The pvrank includes four admissible rank correlations (in the sense that they have the desirable properties described above). $$Spearman: r_1=1-(6/(n^3-n)S_1;\quad S_1=\sum_{i=1}^n (x_i-y_i)^2$$ $$Kendall: r_2=(2/(n^2-n))S_2;\quad S_2=\sum_{i=1}^{n-1}\sum_{j=i+1}^n sign(x_i-x_j)sign(y_i-y_j)$$ $$Gini: r_3=(2/(n^2-k_n))S_3;\quad S_3=\sum_{i=1}^n (|n+1-x_i-y_i|-|x_i-y_i|)$$ $$r_4=\Big[\sum_{i=1}^ng_i(x,y^*)\Big]\Big[\sum_{i=1}^ng_j(x^*,y)\Big]-\Big[\sum_{i=1}^ng_i(x^*,y^*)\Big]\Big[\sum_{i=1}^ng_j(x,y)\Big]/M_n$$

where the quantity $k_n$ is zero if $n$ is even and one if $n$ is odd. The function $g$ is defined as $g_h[x(i),x(j)]=max(x[i]/y[j],y[j]/x[i])$. The quantity $M_n$ is given by $$M_n=\Big[k_n+2\sum_{i=1}^{n/2}(n+1-i)/i\Big]^2 -n^2$$

In the absence of ties $r_1, r_2, r_3$ can assume $(n^3-n)/6+1$, $(n^2-n)/2+1$, $(n^2-k_n)/2+1$ distinct values, respectively. The coefficient $r_4$ can assume a number of different values of the order $0.25n!$ more or less uniformly spaced from each other. When $n>3$, $r_1$ can be zero if, and only if, $n$ is not of the form $n=4m+2$ where $m$ is a positive integer. The coefficient $r_2$ is zero or even if, and only if, $n=4m$ or $n=4m+1$. The coefficient $r_2$ only takes on an odd value if $n$ is not in that form. For $n>3$, zero is always a value of $r_3$. If $n\ge5$, coefficient $r_4$ fails to be zero for $n=7$.

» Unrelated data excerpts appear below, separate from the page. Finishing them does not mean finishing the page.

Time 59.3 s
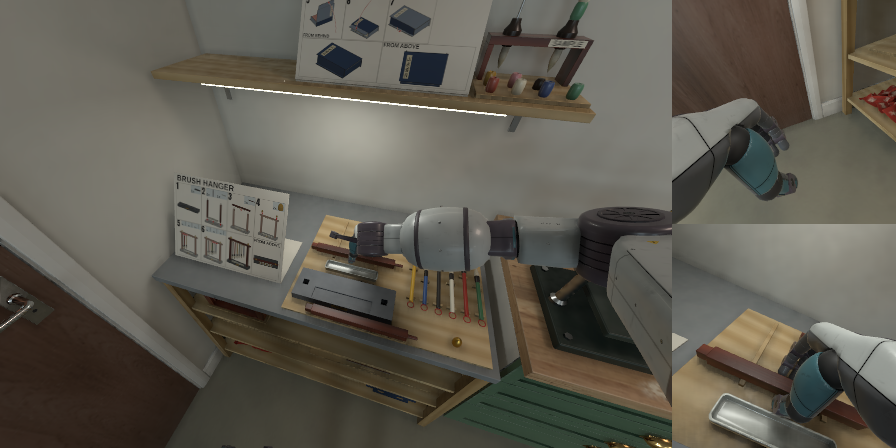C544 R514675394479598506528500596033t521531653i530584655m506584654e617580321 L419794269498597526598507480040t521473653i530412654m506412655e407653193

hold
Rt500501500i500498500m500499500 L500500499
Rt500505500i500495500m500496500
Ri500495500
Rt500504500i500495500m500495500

Equal values are common when rank methods are applied to rounded data or data consisting solely of small integers. A popular technique for resolving ties in rank correlation is the mid-rank method: the mean of the rankings remain unaltered, but the variance is reduced and changes according to the number and location of ties. In passing, we note that no satisfactory way was found for their use with $r_4$.

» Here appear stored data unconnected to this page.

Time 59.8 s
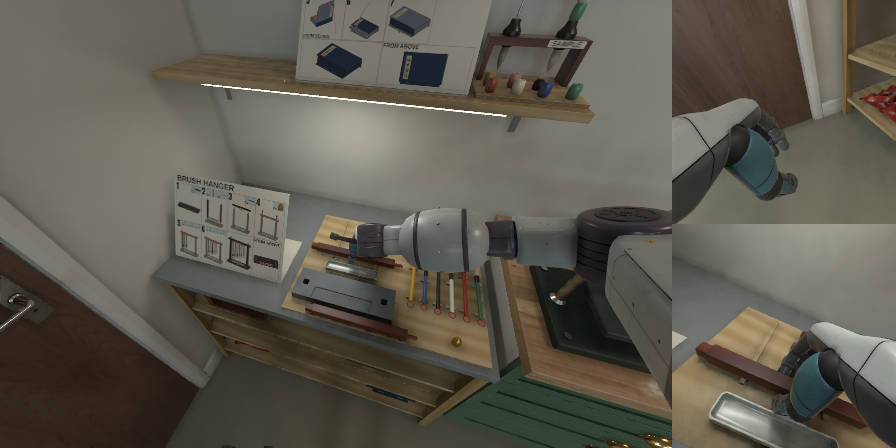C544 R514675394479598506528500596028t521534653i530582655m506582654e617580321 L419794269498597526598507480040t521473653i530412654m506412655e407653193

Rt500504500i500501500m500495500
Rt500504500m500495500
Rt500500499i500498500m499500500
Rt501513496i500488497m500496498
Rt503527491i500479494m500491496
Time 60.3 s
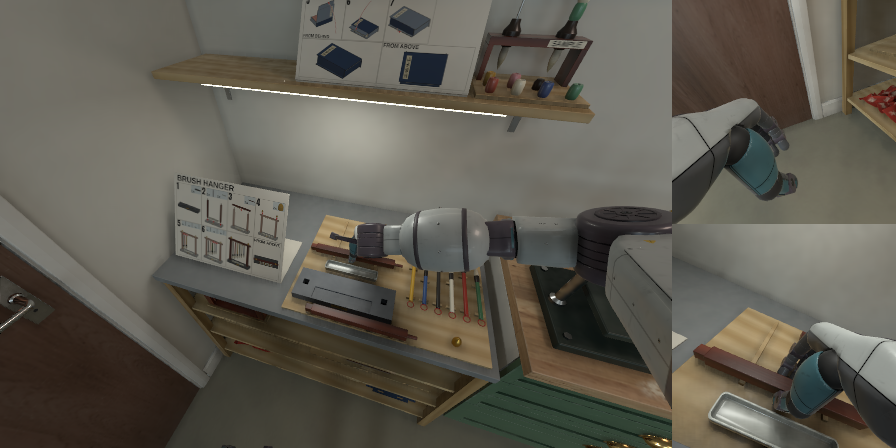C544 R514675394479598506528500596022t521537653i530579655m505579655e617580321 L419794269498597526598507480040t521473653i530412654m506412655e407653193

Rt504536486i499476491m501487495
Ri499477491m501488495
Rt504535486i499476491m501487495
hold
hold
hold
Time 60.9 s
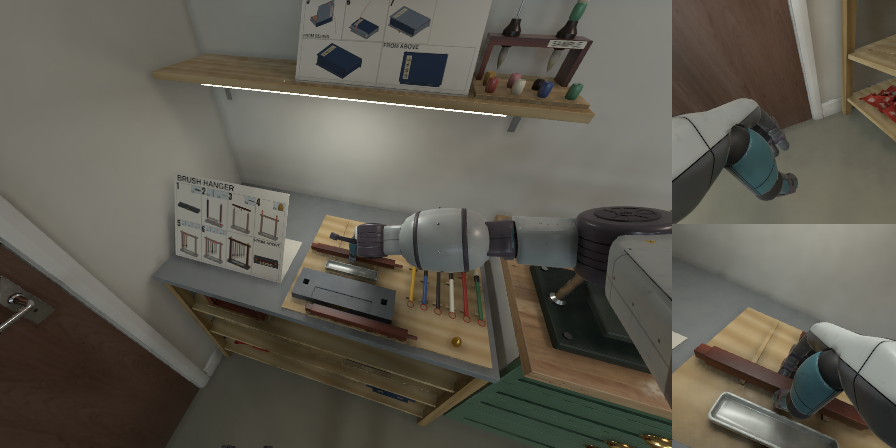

Woodbury (1940) notes that the quadratic mean has been proposed to preserve the sum of squares of the ranks: $n(n+1)(2n+1)/6$. In this case the condition on the total variance is satisfied, but not that on the total mean, which turns out to be greater than $(n+1)/2$. The Woodbury method yields a corrected values of the rank correlation which could be regarded as the average of the values of the conventional coefficient obtained by all possible rankings of tied observations. In essence, the methods "gh" (see Gideon and Hollister, 1987) and "wgh" (see Gini, 1939) consider two special orderings with the objective to determine the pair of permutations that maximizes the direct association or positive correlation and the pair of permutations that maximizes the inverse association or, in absolute terms, the negative correlation. The method "gh" yields the simple average of the bounds; the method "wgh" yields a weighted average of the bounds. See Amerise and Tarsitano (2014).

References

Amerise, I. L. and Tarsitano, A. (2014). Correction methods for ties in rank correlations. Submitted.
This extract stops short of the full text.